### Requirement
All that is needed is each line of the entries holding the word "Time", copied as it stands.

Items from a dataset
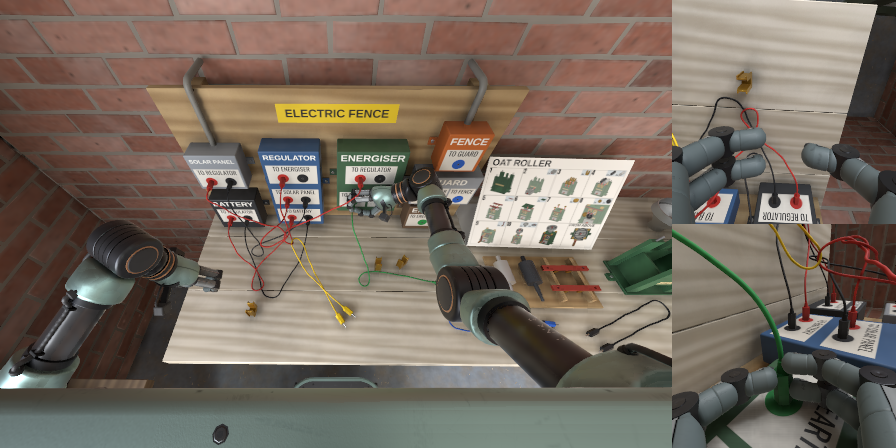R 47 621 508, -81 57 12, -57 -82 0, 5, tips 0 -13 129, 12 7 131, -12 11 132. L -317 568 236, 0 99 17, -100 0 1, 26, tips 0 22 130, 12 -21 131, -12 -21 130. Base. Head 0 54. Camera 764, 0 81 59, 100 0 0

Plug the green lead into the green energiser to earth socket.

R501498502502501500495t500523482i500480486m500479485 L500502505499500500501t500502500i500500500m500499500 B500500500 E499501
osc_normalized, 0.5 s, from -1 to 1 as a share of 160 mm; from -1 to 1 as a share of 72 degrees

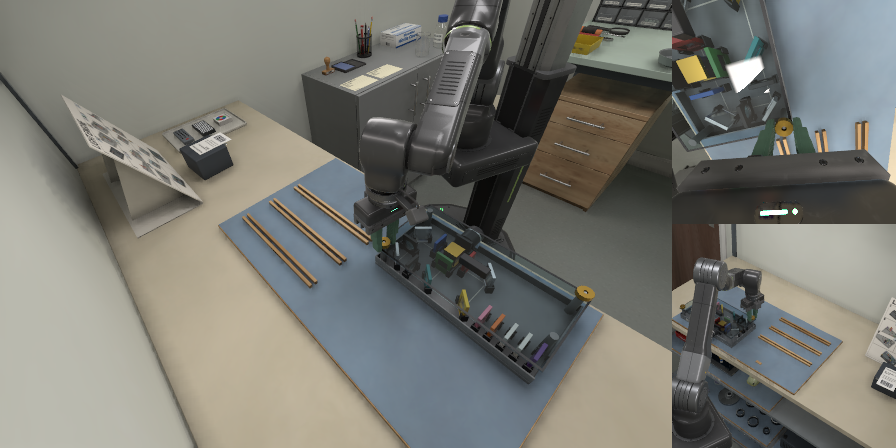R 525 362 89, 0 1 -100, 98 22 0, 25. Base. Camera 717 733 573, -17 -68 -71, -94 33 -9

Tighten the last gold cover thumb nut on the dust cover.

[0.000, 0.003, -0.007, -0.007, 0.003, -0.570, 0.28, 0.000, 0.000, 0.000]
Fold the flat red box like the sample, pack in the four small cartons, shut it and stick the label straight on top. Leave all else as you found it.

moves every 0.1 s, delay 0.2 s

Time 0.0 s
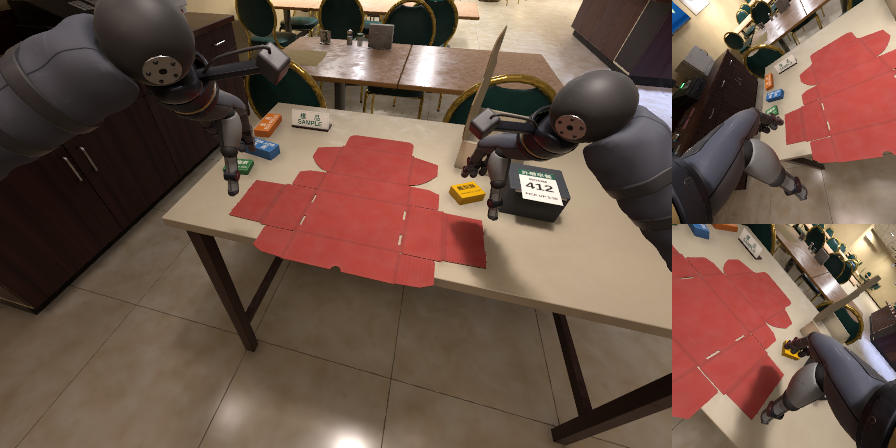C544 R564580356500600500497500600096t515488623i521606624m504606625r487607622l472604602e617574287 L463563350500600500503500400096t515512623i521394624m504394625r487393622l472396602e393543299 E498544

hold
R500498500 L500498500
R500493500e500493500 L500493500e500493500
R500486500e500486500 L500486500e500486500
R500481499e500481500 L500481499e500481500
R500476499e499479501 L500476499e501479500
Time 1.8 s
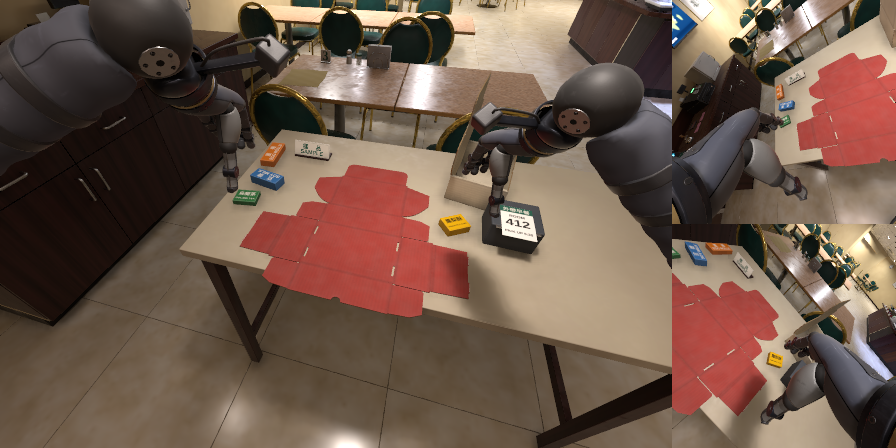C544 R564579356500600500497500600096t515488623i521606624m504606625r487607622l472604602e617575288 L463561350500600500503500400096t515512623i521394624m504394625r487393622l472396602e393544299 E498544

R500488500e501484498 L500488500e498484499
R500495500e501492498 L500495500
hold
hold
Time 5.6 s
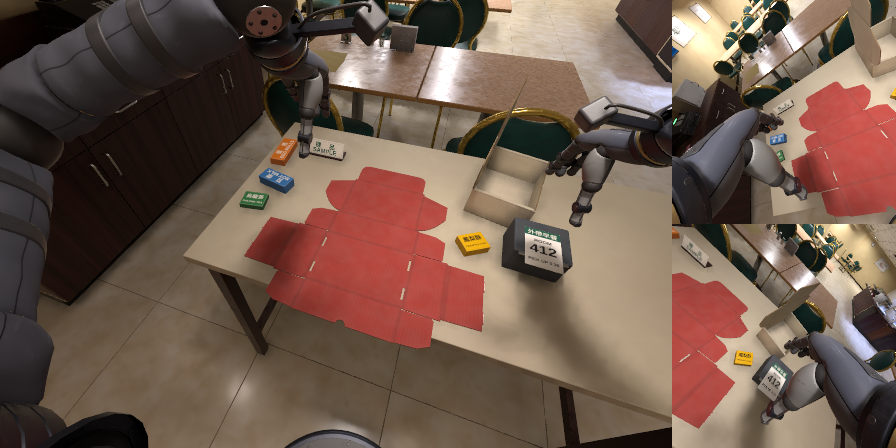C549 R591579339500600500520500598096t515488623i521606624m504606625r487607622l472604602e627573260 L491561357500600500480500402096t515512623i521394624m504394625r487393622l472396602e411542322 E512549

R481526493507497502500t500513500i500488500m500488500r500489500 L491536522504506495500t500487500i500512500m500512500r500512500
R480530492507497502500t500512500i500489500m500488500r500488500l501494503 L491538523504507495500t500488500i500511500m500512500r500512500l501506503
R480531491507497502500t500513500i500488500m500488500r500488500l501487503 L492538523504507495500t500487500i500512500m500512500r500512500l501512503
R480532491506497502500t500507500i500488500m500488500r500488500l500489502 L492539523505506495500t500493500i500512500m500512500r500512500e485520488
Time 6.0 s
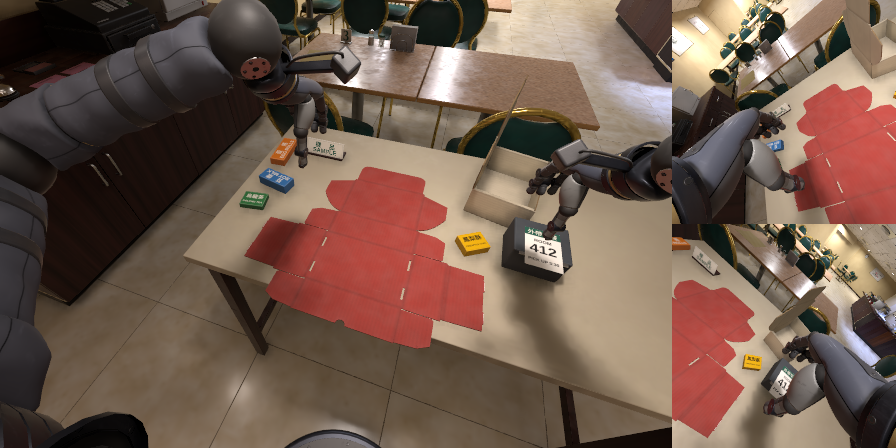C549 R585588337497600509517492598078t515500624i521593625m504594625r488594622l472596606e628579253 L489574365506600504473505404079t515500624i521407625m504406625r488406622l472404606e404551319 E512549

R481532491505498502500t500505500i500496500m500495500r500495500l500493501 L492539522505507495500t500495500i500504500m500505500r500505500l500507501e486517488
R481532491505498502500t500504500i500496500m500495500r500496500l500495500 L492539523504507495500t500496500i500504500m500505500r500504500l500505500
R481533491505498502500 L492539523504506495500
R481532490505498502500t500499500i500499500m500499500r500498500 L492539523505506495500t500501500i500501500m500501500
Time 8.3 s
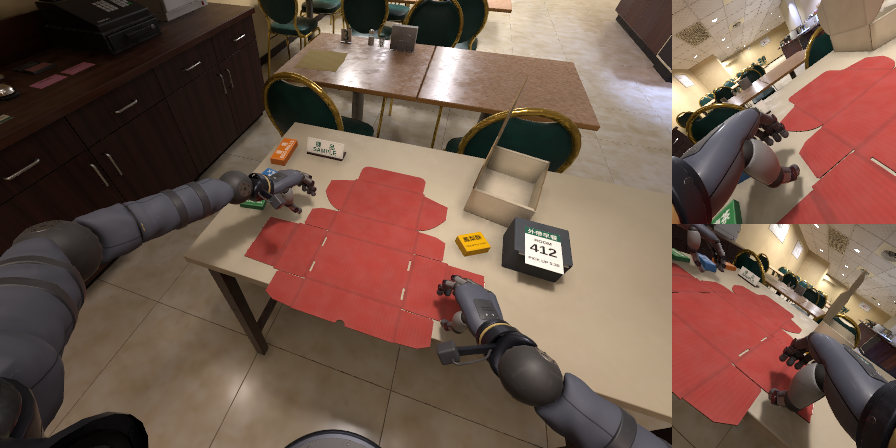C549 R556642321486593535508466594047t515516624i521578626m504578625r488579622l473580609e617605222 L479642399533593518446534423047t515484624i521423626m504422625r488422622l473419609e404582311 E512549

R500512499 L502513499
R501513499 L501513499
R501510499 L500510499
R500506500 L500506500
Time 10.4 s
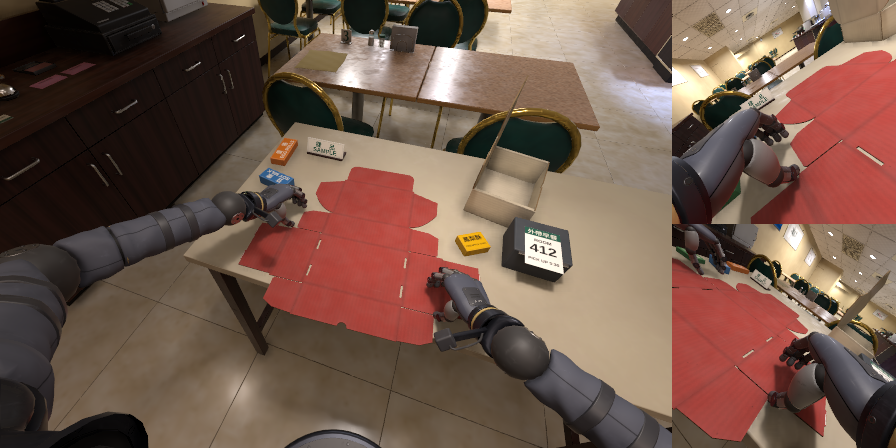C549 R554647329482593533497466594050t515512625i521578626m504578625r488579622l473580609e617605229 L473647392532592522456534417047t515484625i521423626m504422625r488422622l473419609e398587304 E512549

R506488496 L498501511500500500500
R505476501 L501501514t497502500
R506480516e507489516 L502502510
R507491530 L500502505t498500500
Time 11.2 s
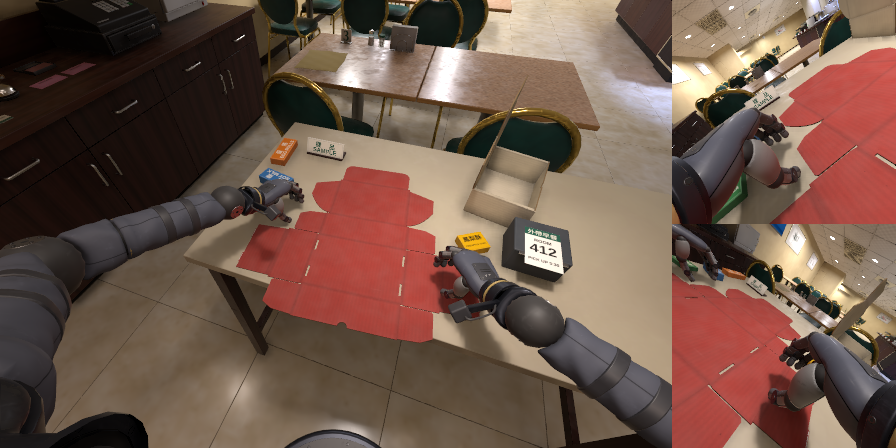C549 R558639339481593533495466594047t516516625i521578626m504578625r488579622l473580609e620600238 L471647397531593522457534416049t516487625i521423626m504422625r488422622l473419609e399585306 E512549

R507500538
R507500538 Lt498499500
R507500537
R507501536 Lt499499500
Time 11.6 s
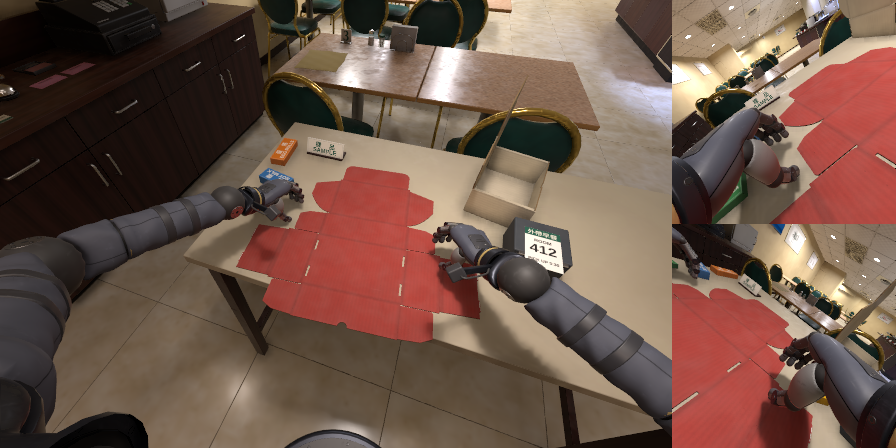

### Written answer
Time 0.0 s
Time 1.8 s
Time 5.6 s
Time 6.0 s
Time 8.3 s
Time 10.4 s
Time 11.2 s
Time 11.6 s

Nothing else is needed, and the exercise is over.